Przecież panna młoda może na swój ślub iść w garniturze jak Pan młody.

Co nie?

Zaraz o czym ja myślę w ogóle?

Ehh ta więź Mate mi szkodzi.

- Joddie może wziąć moją suknie ślubną. - powiedziała Caroline, a ja naprawdę myślałam że komuś przywalę.

Serio oni mi tu wesele planują, a ja nie mam nic do powiedzenia?

~ Przecież sama powiedziałaś że ma załatwić wszystko do pełni.

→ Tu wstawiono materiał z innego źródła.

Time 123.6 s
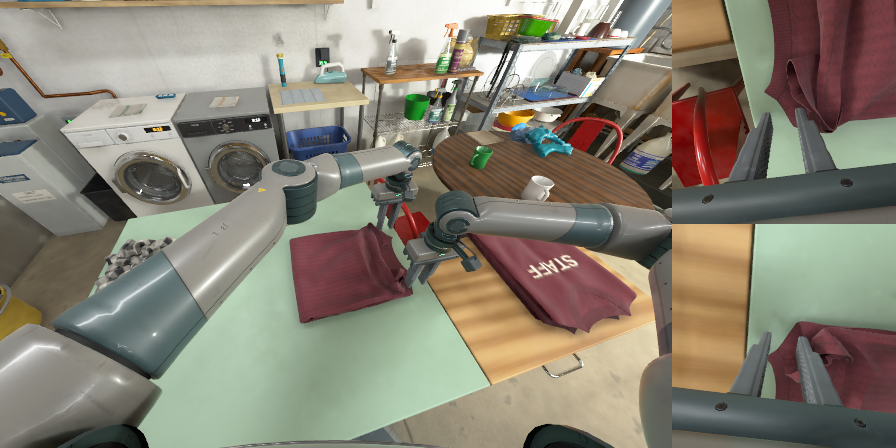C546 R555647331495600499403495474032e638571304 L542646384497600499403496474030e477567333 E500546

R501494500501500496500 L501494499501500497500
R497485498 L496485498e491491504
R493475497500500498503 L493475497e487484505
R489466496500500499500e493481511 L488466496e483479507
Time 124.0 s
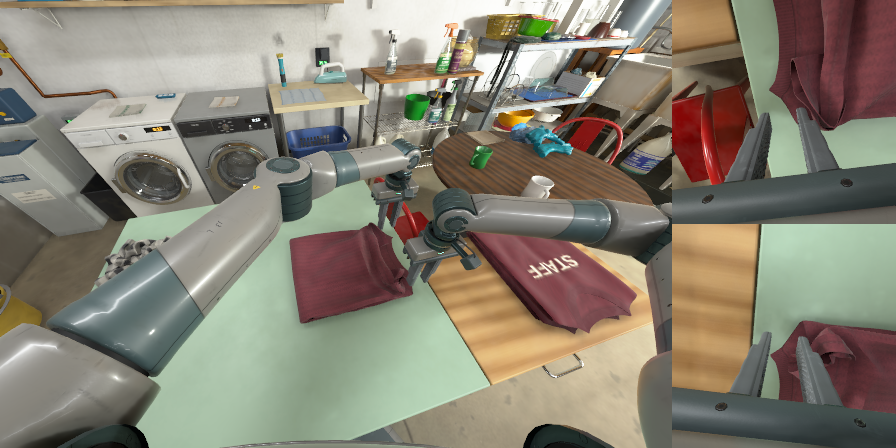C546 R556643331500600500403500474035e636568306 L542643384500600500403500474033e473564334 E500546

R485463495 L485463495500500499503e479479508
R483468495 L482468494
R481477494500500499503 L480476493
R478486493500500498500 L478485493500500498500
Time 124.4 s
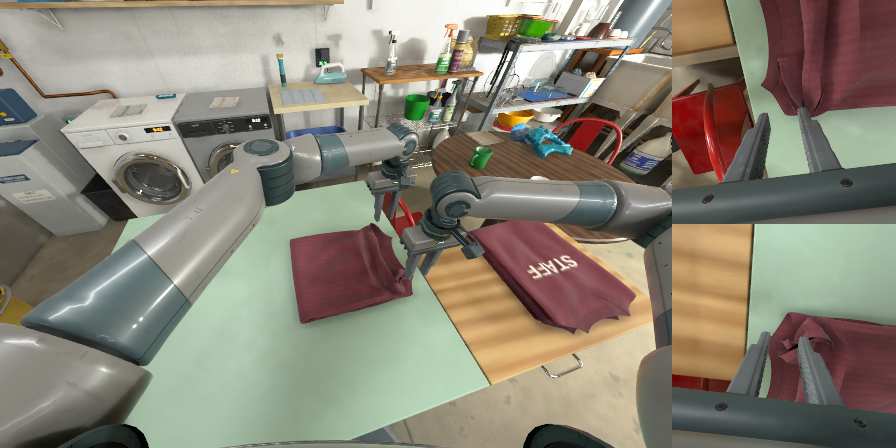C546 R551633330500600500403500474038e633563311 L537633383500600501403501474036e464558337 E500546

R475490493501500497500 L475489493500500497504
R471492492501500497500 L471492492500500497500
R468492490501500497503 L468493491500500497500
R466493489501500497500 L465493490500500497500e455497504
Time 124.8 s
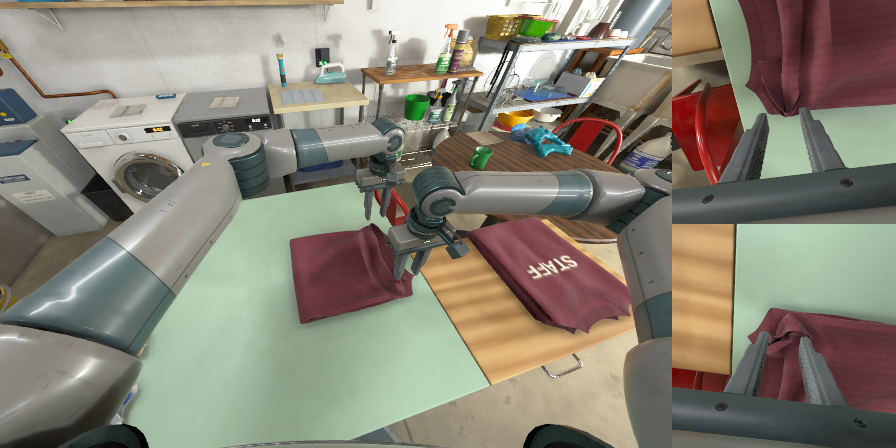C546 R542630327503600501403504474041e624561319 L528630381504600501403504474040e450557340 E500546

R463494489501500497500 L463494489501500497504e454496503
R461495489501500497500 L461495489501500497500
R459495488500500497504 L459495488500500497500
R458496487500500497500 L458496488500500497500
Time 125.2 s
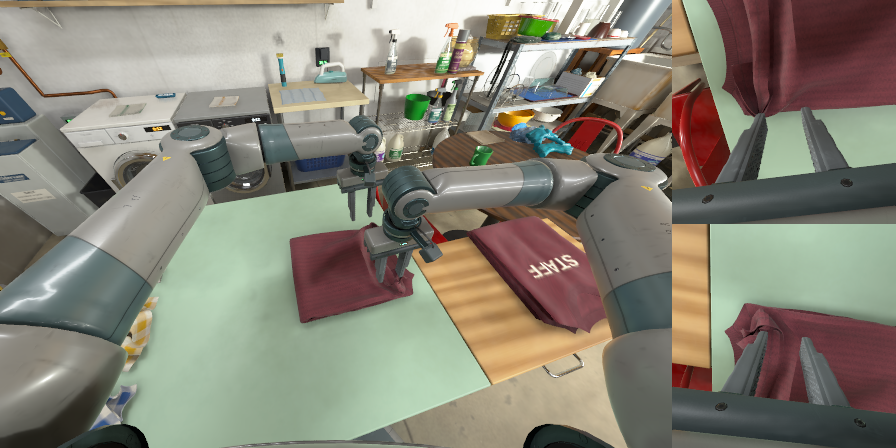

Czyli patrząc na to, to się zgodziłaś. ~  powiedziała moją wilcza ja w głowie .

- Zamknij się już lepiej.- powiedziałam w myślach wilczycy.

Naprawdę jestem najgorszym eksperymentem wujka Jonathan'a.

- Wspaniale czyli suknia oraz ksiądz są! - powiedziała radosna Blue, po chwili jednak dodając.

- No co powiedziałaś że mam czas do pełni

Nie odpowiedziałam jednak na komentarz siostry tylko westchnęłam zrezygnacją. Nie wiem ile zajeło mi słuchanie tego co odwala Blue, ale na pewno zasnęłam około północy...

Przepraszam że taki nudny i krótki rozdział. Obiecuję poprawę.